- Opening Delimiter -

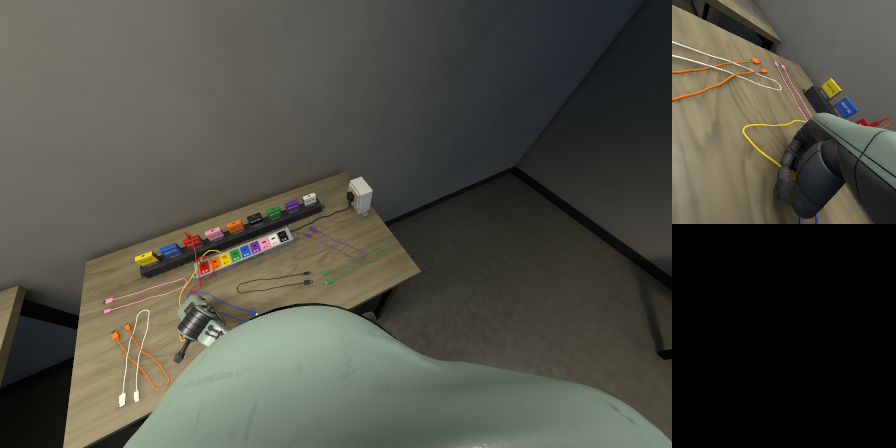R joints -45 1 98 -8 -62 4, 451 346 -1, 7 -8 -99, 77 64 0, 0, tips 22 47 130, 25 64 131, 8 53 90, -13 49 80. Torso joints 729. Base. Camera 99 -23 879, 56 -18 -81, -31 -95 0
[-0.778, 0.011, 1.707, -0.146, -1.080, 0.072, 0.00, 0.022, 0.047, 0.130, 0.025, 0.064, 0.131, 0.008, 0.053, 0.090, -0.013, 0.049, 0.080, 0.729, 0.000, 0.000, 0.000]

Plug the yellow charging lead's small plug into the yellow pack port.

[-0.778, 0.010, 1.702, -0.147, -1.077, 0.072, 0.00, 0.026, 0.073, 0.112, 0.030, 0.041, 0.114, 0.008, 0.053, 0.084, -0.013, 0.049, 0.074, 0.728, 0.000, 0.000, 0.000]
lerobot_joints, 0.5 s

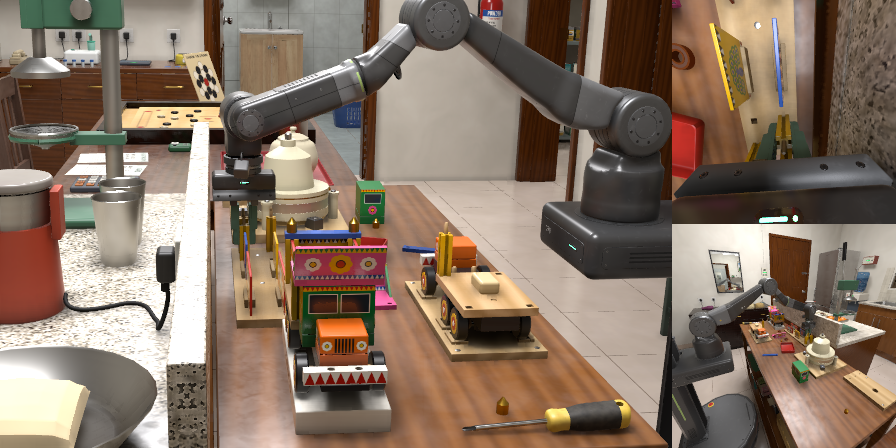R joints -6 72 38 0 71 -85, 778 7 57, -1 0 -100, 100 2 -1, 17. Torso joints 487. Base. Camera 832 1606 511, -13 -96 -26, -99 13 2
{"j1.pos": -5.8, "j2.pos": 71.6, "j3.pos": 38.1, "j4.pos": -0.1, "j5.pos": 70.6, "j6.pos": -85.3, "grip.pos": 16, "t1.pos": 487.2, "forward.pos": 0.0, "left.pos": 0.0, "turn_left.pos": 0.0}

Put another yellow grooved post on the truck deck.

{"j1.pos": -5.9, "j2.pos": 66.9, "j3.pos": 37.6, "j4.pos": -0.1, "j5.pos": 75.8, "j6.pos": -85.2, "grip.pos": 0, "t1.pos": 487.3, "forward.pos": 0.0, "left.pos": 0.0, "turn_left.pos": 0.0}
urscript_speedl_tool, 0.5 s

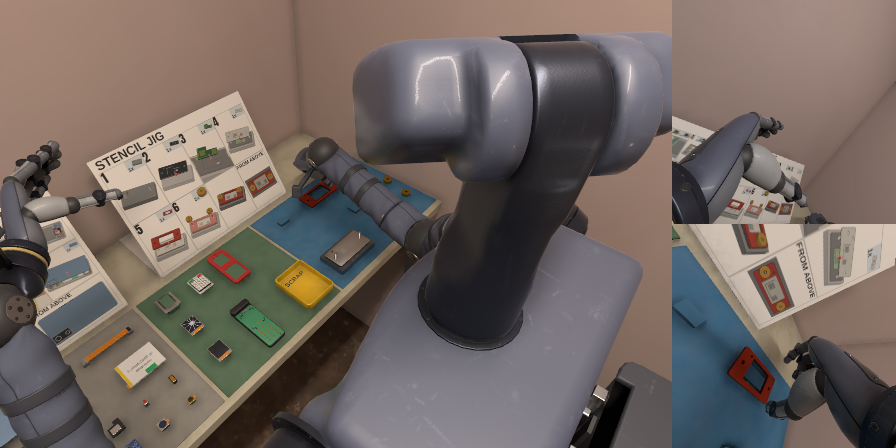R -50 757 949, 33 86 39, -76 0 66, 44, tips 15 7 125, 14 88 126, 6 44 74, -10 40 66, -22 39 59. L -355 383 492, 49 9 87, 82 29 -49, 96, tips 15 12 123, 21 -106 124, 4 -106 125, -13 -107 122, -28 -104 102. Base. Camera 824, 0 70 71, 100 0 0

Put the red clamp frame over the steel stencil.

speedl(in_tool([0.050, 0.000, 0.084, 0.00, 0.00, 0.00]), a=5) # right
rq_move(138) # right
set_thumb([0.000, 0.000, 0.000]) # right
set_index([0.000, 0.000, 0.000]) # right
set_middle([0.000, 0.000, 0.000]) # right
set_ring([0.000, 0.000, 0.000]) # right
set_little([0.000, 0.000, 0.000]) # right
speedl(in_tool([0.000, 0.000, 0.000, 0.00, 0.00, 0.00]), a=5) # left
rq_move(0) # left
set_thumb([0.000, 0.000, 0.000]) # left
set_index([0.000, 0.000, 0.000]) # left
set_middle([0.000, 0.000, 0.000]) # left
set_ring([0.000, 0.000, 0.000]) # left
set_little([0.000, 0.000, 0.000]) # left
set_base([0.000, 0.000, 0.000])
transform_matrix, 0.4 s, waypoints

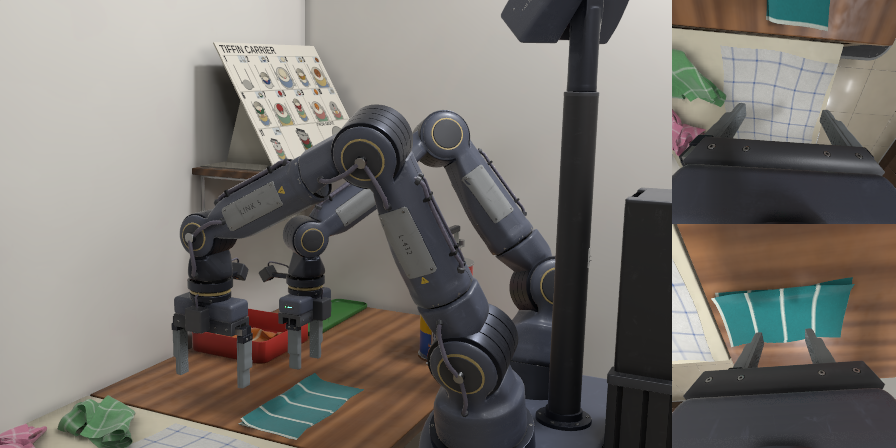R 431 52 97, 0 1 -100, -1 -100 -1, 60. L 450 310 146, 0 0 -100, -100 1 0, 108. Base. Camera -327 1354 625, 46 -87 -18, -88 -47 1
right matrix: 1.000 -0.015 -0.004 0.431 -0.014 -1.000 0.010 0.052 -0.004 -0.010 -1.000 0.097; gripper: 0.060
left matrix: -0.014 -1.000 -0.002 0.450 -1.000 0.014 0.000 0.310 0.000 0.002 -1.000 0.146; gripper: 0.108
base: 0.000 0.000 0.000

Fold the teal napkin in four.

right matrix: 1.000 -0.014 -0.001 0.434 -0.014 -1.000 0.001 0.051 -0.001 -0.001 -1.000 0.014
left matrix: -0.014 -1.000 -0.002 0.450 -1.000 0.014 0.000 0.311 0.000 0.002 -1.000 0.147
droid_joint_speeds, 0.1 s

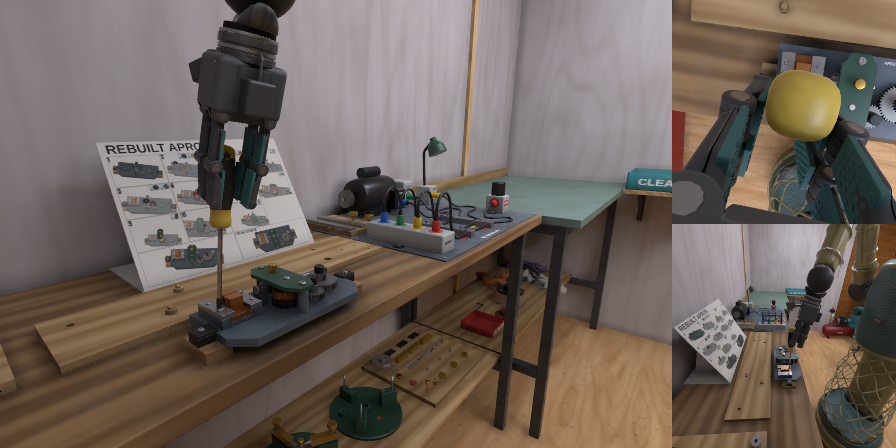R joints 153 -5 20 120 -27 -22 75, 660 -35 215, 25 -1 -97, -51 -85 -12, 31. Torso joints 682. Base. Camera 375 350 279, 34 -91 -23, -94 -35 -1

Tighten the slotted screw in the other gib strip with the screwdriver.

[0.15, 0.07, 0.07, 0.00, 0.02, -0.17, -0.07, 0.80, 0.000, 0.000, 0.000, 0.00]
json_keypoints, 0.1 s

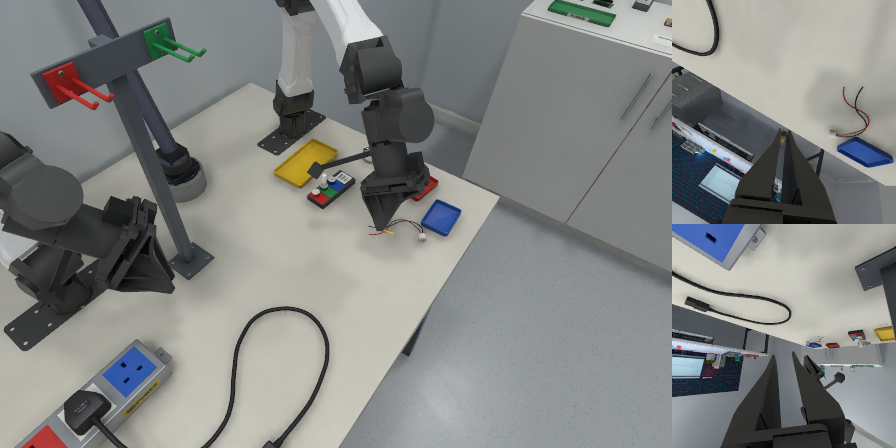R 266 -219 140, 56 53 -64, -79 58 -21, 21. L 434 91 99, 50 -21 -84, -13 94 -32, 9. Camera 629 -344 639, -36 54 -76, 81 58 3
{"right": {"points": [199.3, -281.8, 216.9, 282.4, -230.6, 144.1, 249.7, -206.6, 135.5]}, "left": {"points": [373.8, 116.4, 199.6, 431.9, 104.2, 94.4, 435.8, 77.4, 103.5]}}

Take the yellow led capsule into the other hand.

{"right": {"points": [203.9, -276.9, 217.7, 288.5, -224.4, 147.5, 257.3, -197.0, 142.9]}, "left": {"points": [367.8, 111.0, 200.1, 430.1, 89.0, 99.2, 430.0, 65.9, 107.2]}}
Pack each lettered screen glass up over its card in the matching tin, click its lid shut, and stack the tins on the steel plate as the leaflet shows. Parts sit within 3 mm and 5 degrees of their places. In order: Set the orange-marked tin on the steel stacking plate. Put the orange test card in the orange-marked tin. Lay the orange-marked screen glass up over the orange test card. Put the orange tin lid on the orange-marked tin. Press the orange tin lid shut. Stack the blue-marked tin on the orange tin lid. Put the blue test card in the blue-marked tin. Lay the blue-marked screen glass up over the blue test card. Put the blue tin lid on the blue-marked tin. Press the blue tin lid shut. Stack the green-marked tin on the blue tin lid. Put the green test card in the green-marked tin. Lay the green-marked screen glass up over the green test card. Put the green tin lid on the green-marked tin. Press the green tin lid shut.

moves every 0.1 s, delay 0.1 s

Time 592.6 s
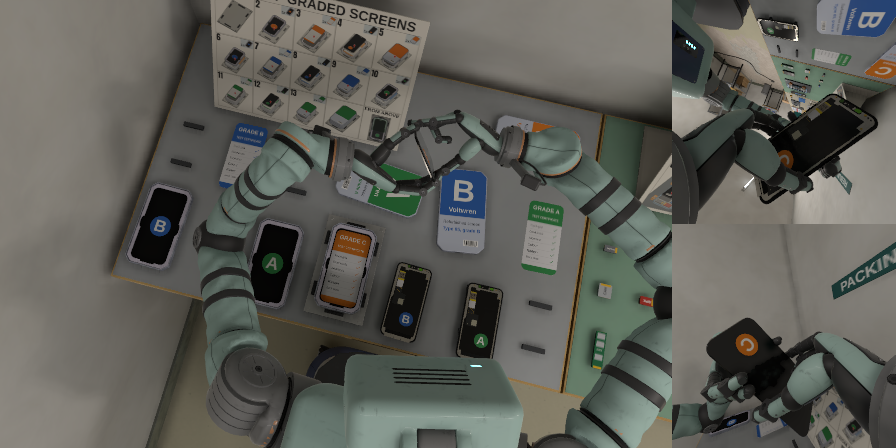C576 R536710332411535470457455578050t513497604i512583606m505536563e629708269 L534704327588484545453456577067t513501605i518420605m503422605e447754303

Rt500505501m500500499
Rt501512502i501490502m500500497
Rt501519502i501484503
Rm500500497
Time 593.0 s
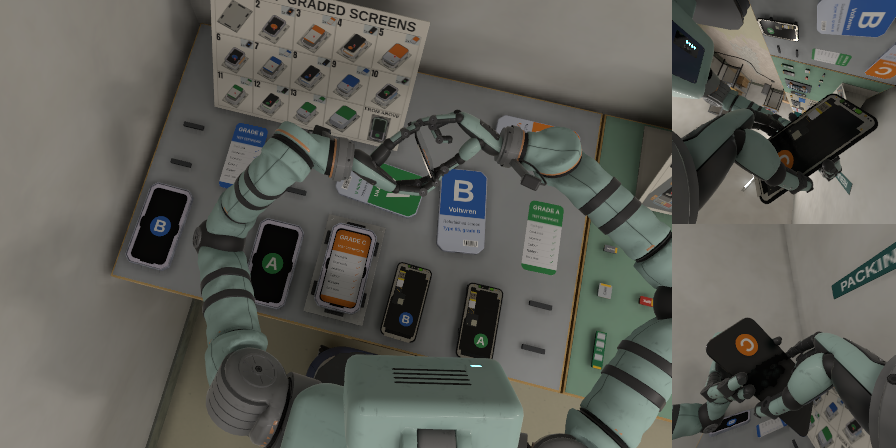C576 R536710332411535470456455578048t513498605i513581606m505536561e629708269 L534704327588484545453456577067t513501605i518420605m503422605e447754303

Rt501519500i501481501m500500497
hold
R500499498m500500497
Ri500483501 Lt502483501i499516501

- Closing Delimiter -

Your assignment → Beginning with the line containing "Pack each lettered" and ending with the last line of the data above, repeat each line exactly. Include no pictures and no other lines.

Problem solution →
Pack each lettered screen glass up over its card in the matching tin, click its lid shut, and stack the tins on the steel plate as the leaflet shows. Parts sit within 3 mm and 5 degrees of their places. In order: Set the orange-marked tin on the steel stacking plate. Put the orange test card in the orange-marked tin. Lay the orange-marked screen glass up over the orange test card. Put the orange tin lid on the orange-marked tin. Press the orange tin lid shut. Stack the blue-marked tin on the orange tin lid. Put the blue test card in the blue-marked tin. Lay the blue-marked screen glass up over the blue test card. Put the blue tin lid on the blue-marked tin. Press the blue tin lid shut. Stack the green-marked tin on the blue tin lid. Put the green test card in the green-marked tin. Lay the green-marked screen glass up over the green test card. Put the green tin lid on the green-marked tin. Press the green tin lid shut.

moves every 0.1 s, delay 0.1 s

Time 592.6 s
C576 R536710332411535470457455578050t513497604i512583606m505536563e629708269 L534704327588484545453456577067t513501605i518420605m503422605e447754303

Rt500505501m500500499
Rt501512502i501490502m500500497
Rt501519502i501484503
Rm500500497
Time 593.0 s
C576 R536710332411535470456455578048t513498605i513581606m505536561e629708269 L534704327588484545453456577067t513501605i518420605m503422605e447754303

Rt501519500i501481501m500500497
hold
R500499498m500500497
Ri500483501 Lt502483501i499516501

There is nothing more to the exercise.